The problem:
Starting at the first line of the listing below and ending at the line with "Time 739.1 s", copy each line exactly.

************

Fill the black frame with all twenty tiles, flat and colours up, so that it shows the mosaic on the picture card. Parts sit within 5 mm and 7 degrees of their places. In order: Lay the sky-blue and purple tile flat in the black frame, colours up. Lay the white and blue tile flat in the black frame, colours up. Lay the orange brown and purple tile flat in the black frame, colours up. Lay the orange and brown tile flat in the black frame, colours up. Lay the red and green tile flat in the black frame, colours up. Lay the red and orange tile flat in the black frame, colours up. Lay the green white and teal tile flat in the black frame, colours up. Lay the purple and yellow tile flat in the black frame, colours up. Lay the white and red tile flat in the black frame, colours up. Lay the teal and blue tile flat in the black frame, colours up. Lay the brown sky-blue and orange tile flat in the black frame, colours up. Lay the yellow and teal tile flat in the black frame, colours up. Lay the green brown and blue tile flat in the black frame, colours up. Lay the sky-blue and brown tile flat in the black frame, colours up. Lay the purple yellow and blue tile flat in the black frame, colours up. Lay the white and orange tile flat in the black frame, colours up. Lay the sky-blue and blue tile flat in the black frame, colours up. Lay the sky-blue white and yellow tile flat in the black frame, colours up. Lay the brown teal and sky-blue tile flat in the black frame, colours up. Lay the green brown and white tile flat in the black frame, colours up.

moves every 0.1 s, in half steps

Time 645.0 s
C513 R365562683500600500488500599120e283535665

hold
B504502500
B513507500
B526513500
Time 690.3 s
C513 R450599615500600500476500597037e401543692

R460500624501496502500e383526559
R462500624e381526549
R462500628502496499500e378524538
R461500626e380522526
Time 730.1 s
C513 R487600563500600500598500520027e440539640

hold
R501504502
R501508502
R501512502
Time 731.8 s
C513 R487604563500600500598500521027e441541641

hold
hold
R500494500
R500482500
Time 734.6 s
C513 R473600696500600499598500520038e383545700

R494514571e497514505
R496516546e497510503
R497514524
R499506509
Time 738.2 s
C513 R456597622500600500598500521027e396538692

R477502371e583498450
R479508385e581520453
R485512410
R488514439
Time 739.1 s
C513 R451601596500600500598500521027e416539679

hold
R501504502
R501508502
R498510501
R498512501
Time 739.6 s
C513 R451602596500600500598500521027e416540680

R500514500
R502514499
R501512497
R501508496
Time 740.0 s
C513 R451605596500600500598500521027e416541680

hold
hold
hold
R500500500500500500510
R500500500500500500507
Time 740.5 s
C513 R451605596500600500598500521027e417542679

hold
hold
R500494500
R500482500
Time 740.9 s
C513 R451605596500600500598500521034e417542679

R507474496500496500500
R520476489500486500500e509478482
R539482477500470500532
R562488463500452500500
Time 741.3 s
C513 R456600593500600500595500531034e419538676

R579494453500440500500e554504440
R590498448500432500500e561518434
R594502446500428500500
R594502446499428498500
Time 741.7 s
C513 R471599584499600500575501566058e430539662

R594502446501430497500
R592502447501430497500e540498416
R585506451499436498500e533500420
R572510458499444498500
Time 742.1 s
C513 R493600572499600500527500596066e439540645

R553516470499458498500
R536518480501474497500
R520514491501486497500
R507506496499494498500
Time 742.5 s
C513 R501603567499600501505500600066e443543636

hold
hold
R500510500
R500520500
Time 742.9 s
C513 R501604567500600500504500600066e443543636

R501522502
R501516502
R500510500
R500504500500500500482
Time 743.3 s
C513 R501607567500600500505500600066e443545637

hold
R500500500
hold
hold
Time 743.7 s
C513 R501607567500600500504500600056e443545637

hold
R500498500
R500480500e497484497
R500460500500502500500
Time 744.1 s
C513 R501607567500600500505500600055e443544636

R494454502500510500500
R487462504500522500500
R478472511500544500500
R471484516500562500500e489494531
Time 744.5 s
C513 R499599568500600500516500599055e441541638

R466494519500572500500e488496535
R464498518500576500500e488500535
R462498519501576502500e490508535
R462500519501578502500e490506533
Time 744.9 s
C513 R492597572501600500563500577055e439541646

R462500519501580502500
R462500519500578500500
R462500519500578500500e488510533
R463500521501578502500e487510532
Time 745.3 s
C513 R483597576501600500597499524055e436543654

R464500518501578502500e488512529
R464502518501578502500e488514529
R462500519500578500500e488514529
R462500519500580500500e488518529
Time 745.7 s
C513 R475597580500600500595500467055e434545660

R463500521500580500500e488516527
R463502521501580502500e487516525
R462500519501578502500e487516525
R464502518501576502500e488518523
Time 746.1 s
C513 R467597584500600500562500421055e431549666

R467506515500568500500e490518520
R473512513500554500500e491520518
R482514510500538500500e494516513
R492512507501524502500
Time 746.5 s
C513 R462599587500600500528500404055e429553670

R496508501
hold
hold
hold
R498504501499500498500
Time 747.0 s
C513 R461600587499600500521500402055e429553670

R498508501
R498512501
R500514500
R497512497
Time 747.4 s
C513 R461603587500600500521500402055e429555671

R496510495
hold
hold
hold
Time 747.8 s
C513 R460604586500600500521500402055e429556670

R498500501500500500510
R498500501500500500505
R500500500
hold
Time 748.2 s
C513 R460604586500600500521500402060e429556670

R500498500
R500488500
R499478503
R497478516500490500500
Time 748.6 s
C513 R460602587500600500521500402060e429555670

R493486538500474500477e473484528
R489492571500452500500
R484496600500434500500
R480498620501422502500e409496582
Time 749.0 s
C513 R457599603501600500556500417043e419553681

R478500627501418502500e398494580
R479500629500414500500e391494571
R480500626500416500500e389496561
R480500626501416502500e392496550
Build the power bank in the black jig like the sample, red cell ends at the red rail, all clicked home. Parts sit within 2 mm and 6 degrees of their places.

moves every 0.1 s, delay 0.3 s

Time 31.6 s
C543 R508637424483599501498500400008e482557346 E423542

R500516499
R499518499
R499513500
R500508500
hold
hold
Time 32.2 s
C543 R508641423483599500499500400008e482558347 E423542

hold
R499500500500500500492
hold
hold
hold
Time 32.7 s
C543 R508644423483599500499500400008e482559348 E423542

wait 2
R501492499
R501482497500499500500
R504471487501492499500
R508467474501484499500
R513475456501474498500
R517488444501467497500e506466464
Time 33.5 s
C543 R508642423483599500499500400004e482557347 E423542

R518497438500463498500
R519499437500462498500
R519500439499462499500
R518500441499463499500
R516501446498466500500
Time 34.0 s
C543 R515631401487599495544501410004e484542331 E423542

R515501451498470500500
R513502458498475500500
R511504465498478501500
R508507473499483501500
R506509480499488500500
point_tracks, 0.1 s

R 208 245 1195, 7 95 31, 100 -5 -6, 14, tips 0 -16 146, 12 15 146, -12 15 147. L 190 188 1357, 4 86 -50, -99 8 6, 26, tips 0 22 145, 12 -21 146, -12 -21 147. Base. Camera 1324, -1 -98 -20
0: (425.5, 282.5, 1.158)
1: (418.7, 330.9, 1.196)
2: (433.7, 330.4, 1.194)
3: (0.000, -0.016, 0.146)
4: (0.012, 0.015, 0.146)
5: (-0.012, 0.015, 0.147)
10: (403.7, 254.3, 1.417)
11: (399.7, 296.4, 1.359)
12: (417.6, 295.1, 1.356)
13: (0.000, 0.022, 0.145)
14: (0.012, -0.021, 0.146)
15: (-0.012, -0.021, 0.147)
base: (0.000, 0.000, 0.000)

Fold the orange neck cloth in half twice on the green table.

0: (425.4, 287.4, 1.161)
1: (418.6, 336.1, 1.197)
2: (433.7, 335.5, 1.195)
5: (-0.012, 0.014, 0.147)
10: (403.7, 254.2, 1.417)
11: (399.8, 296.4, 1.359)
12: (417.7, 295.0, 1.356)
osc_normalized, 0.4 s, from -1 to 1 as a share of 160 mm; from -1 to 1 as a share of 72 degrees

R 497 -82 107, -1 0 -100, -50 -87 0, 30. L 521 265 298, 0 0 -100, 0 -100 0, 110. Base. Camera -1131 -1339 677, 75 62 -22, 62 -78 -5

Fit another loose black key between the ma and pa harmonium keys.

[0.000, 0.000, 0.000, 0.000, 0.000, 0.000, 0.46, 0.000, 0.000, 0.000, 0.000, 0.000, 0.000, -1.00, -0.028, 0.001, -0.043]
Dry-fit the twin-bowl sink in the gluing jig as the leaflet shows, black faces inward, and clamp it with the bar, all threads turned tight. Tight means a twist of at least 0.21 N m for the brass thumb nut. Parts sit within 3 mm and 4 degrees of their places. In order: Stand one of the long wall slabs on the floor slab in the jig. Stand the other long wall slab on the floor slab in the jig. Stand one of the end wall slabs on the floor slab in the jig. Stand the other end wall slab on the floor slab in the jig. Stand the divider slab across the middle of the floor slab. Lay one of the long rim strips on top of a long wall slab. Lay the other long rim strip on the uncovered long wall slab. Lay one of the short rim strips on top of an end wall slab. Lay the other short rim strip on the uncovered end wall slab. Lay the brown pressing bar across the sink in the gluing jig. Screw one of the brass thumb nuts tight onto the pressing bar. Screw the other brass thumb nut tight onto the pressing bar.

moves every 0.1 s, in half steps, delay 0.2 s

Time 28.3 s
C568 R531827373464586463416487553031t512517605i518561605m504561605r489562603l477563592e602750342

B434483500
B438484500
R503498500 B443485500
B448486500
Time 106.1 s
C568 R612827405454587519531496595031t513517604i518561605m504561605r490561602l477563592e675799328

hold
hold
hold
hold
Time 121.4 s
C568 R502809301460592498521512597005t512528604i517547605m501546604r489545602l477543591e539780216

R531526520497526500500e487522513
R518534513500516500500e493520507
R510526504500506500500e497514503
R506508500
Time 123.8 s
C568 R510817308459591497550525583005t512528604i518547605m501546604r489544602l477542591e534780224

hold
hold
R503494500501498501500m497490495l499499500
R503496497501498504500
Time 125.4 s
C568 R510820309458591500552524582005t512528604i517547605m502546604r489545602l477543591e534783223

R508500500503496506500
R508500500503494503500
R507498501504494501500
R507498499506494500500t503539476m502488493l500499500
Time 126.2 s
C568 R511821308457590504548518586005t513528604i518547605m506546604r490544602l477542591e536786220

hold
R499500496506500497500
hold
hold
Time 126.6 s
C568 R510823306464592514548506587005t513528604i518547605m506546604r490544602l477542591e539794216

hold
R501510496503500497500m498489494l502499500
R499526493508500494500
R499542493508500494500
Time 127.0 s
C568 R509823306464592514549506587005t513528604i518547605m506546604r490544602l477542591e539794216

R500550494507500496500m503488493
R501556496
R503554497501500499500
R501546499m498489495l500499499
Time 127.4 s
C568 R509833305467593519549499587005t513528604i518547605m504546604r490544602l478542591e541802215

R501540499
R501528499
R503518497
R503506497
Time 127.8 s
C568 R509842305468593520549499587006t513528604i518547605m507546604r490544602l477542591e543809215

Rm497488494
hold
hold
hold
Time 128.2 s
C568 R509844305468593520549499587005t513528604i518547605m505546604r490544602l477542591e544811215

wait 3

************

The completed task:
Fill the black frame with all twenty tiles, flat and colours up, so that it shows the mosaic on the picture card. Parts sit within 5 mm and 7 degrees of their places. In order: Lay the sky-blue and purple tile flat in the black frame, colours up. Lay the white and blue tile flat in the black frame, colours up. Lay the orange brown and purple tile flat in the black frame, colours up. Lay the orange and brown tile flat in the black frame, colours up. Lay the red and green tile flat in the black frame, colours up. Lay the red and orange tile flat in the black frame, colours up. Lay the green white and teal tile flat in the black frame, colours up. Lay the purple and yellow tile flat in the black frame, colours up. Lay the white and red tile flat in the black frame, colours up. Lay the teal and blue tile flat in the black frame, colours up. Lay the brown sky-blue and orange tile flat in the black frame, colours up. Lay the yellow and teal tile flat in the black frame, colours up. Lay the green brown and blue tile flat in the black frame, colours up. Lay the sky-blue and brown tile flat in the black frame, colours up. Lay the purple yellow and blue tile flat in the black frame, colours up. Lay the white and orange tile flat in the black frame, colours up. Lay the sky-blue and blue tile flat in the black frame, colours up. Lay the sky-blue white and yellow tile flat in the black frame, colours up. Lay the brown teal and sky-blue tile flat in the black frame, colours up. Lay the green brown and white tile flat in the black frame, colours up.

moves every 0.1 s, in half steps

Time 645.0 s
C513 R365562683500600500488500599120e283535665

hold
B504502500
B513507500
B526513500
Time 690.3 s
C513 R450599615500600500476500597037e401543692

R460500624501496502500e383526559
R462500624e381526549
R462500628502496499500e378524538
R461500626e380522526
Time 730.1 s
C513 R487600563500600500598500520027e440539640

hold
R501504502
R501508502
R501512502
Time 731.8 s
C513 R487604563500600500598500521027e441541641

hold
hold
R500494500
R500482500
Time 734.6 s
C513 R473600696500600499598500520038e383545700

R494514571e497514505
R496516546e497510503
R497514524
R499506509
Time 738.2 s
C513 R456597622500600500598500521027e396538692

R477502371e583498450
R479508385e581520453
R485512410
R488514439
Time 739.1 s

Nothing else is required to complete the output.